Introduction
I - 3
Two additional difficulties are also associated with maintaining and using traditional psychology computer labs. The laboratories require additional space in which to meet and conduct experiments and sample sizes in laboratory experiments are limited to lab class size, often less than 20. These difficulties alone imply that not all institutions of learning will be able to offer such laboratory courses.

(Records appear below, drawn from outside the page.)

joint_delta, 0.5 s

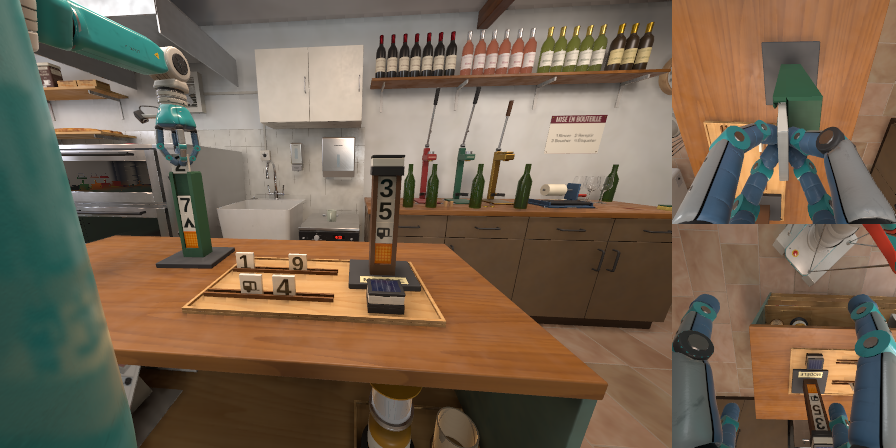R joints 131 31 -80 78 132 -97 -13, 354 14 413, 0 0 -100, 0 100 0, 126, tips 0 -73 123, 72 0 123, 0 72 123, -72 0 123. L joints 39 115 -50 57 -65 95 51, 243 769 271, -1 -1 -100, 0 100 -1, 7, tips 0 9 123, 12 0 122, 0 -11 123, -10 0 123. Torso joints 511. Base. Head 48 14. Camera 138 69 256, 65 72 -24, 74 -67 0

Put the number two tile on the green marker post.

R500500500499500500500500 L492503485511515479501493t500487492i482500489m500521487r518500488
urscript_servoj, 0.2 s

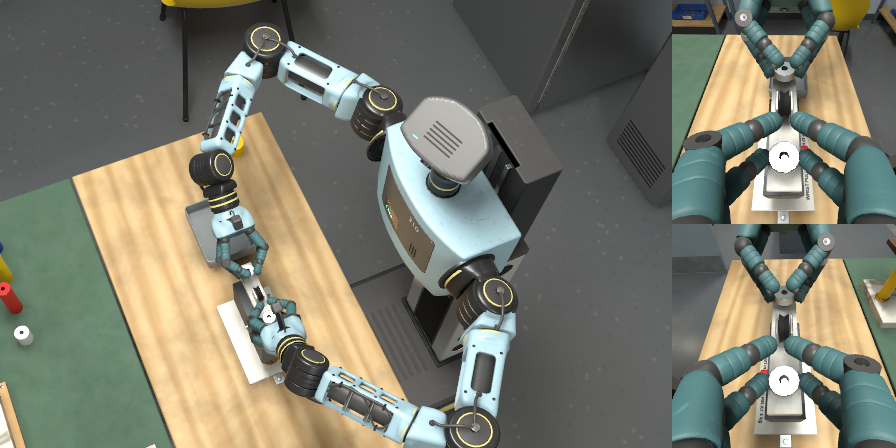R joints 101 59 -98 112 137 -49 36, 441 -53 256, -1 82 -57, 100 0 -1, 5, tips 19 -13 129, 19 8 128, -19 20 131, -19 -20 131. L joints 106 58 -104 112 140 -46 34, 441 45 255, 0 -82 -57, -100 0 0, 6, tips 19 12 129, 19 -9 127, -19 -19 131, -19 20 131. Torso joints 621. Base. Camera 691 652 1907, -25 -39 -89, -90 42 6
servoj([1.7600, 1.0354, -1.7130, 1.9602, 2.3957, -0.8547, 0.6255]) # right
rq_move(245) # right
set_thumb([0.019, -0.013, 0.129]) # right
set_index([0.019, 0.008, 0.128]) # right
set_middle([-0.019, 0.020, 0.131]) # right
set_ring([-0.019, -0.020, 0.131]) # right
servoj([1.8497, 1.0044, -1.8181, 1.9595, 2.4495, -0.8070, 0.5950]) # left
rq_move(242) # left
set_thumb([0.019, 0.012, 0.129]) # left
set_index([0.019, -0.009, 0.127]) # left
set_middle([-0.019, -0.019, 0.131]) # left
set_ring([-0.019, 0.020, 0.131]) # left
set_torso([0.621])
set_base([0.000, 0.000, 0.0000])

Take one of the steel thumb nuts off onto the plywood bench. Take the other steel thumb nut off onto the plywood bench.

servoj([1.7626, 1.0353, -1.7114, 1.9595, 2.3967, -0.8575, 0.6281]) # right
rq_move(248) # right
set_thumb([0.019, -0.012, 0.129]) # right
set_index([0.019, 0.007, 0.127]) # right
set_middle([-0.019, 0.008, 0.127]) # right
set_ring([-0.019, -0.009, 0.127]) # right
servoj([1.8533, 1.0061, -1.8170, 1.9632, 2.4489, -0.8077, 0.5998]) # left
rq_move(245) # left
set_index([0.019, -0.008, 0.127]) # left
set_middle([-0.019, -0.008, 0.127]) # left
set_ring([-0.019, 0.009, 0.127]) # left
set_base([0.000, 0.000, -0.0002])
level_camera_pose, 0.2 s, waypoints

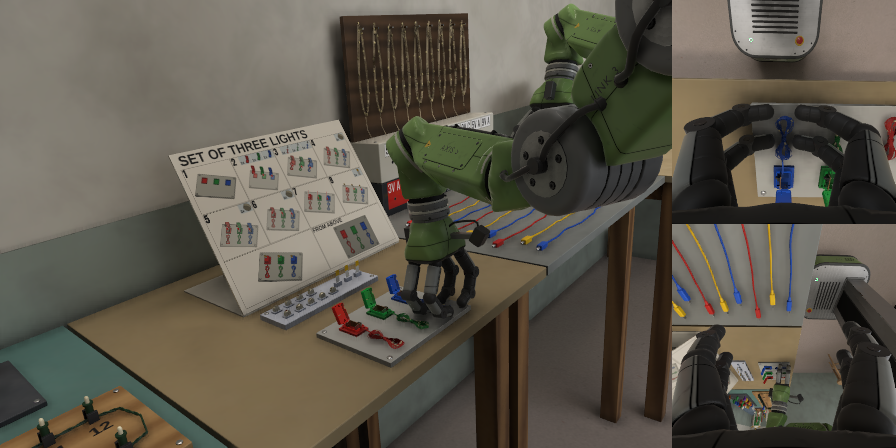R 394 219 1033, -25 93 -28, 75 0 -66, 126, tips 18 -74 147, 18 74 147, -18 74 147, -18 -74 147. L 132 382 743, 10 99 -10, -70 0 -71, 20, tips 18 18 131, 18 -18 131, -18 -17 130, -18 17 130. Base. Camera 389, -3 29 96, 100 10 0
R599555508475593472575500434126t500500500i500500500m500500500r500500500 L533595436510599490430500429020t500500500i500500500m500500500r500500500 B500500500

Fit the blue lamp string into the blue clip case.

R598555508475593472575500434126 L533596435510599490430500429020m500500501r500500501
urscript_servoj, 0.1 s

The use of Internet-based psychology laboratories is one way to offer such laboratory courses without the need for extensive amounts of equipment or facility space. Departments would no longer need to maintain their own computer labs, buy and constantly update expensive experiment generator software, or worry about the utility of a particular piece of software for their course. As well, laboratory experiments which lack sufficient demonstration potential due to low sample sizes could be conducted and sample sizes could be determined by pooling data from several different laboratory courses at different institutions. Aside from the advantage of user convenience, professors and students will appreciate the fact that the number of users who can participate in a network-based experiment is much larger than the number who can participate when users come in singly at an appointed time to collect data. Data collection is the single longest phase of any research project; thus, efficient collection of large data sets will make it possible for students conducting independent research to complete their research in a single 15-week semester, as required for many independent research courses. Also, it will make it possible for laboratory students to have data sets large enough to study phenomena with small effect sizes, or ones that must be addressed in between-subjects designs. Presently, lab exercises focus on phenomena with sledge hammer effects that can be replicated reliably in small data sets using within-subject designs, because the typical lab class is small (15-20 students). The possibility of large data sets will have the effect of expanding the library of laboratory experiments in ways that will be interesting to students and potentially valuable to science.